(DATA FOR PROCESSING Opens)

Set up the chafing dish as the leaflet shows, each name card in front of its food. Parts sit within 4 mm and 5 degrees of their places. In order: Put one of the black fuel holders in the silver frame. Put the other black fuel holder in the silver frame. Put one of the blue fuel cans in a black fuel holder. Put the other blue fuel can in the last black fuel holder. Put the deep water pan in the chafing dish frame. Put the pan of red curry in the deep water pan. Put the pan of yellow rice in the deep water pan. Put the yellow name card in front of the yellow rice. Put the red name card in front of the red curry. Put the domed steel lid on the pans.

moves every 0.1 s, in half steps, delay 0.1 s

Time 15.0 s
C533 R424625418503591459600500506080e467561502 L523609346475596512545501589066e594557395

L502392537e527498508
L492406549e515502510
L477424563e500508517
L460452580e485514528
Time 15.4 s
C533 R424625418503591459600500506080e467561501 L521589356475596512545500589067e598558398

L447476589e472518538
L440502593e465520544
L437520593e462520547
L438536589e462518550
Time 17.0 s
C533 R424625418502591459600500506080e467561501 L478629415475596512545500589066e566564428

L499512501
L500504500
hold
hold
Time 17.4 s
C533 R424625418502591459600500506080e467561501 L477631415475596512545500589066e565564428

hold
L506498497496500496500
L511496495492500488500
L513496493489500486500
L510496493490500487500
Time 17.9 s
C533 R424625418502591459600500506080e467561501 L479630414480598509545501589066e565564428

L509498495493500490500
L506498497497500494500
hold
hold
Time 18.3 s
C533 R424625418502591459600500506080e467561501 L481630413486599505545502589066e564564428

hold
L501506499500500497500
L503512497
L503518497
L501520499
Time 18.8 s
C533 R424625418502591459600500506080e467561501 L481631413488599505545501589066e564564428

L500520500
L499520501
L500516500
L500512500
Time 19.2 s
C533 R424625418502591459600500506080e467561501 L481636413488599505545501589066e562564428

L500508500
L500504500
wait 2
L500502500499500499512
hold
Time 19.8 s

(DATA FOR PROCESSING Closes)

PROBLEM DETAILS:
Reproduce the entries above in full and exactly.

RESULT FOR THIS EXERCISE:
Set up the chafing dish as the leaflet shows, each name card in front of its food. Parts sit within 4 mm and 5 degrees of their places. In order: Put one of the black fuel holders in the silver frame. Put the other black fuel holder in the silver frame. Put one of the blue fuel cans in a black fuel holder. Put the other blue fuel can in the last black fuel holder. Put the deep water pan in the chafing dish frame. Put the pan of red curry in the deep water pan. Put the pan of yellow rice in the deep water pan. Put the yellow name card in front of the yellow rice. Put the red name card in front of the red curry. Put the domed steel lid on the pans.

moves every 0.1 s, in half steps, delay 0.1 s

Time 15.0 s
C533 R424625418503591459600500506080e467561502 L523609346475596512545501589066e594557395

L502392537e527498508
L492406549e515502510
L477424563e500508517
L460452580e485514528
Time 15.4 s
C533 R424625418503591459600500506080e467561501 L521589356475596512545500589067e598558398

L447476589e472518538
L440502593e465520544
L437520593e462520547
L438536589e462518550
Time 17.0 s
C533 R424625418502591459600500506080e467561501 L478629415475596512545500589066e566564428

L499512501
L500504500
hold
hold
Time 17.4 s
C533 R424625418502591459600500506080e467561501 L477631415475596512545500589066e565564428

hold
L506498497496500496500
L511496495492500488500
L513496493489500486500
L510496493490500487500
Time 17.9 s
C533 R424625418502591459600500506080e467561501 L479630414480598509545501589066e565564428

L509498495493500490500
L506498497497500494500
hold
hold
Time 18.3 s
C533 R424625418502591459600500506080e467561501 L481630413486599505545502589066e564564428

hold
L501506499500500497500
L503512497
L503518497
L501520499
Time 18.8 s
C533 R424625418502591459600500506080e467561501 L481631413488599505545501589066e564564428

L500520500
L499520501
L500516500
L500512500
Time 19.2 s
C533 R424625418502591459600500506080e467561501 L481636413488599505545501589066e562564428

L500508500
L500504500
wait 2
L500502500499500499512
hold
Time 19.8 s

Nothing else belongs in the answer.